TE17 Mysterious Montenegro
Aleksandar Bečanović
Most of all he liked the preparations, the anticipation before a show, and the delay before the story was put on. Then he would go out onto the stage to have a good look around; he would walk the length and breadth of it several times to get a sense of how much space he could gain if he exploited the full depth at the rear. Later he would think about how to place the light and direct the gaze of viewers, because the stage has no purpose if there is no place for the shades that give all things their hue, including the false nonchalance of the farce and the strained morality of the tragedy. Fiction is great not because everything is possible, but because nothing is prescribed.
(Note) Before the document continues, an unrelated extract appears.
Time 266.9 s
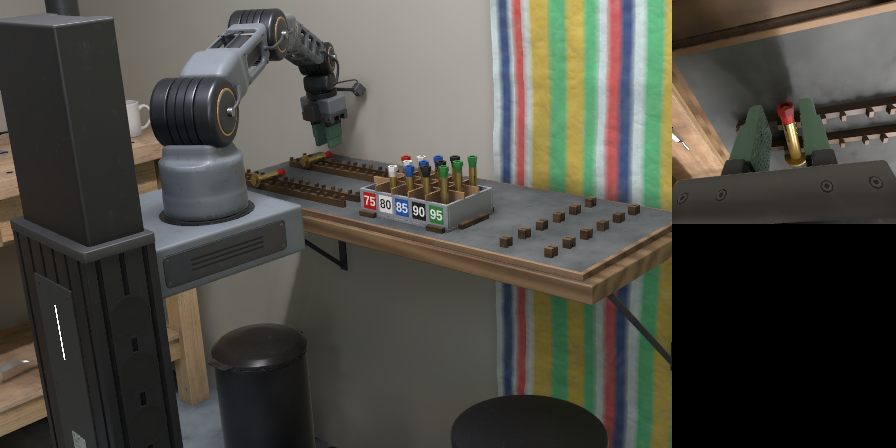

THIS BEING THE TESTIMONY OF ROSE KELLER, GIVEN IN CHÂTEAU ARCUEIL AND RECORDED BY THE RELIABLE HAND OF THE COURT REGISTRAR, CHARLES LAMBERT. On Monday, April 4, in the year of our Lord 1768, in the court chambers in Château Arcueil, there appeared before us, Monsieur Charles-René Coignet, district judge; Monsieur Gersant de la Bernardière, police superintendent from Bourg-la-Reine, sent specially for this instance; and a female person, who introduced herself as Rose Keller, thirty years of age, without regular employment and of no fixed abode, periodically a beggar, who gave the following testimony and swore by all that is holy to speak the truth and nothing but the truth: May the esteemed sirs hear my story, may they hear the voice of this unfortunate woman, who yesterdaywas dealt such a bitter blowof fate that a recovery seems inconceivable, may the respected sirs know that yesterday morning, like every good Christian, I went to church on our 10 . . .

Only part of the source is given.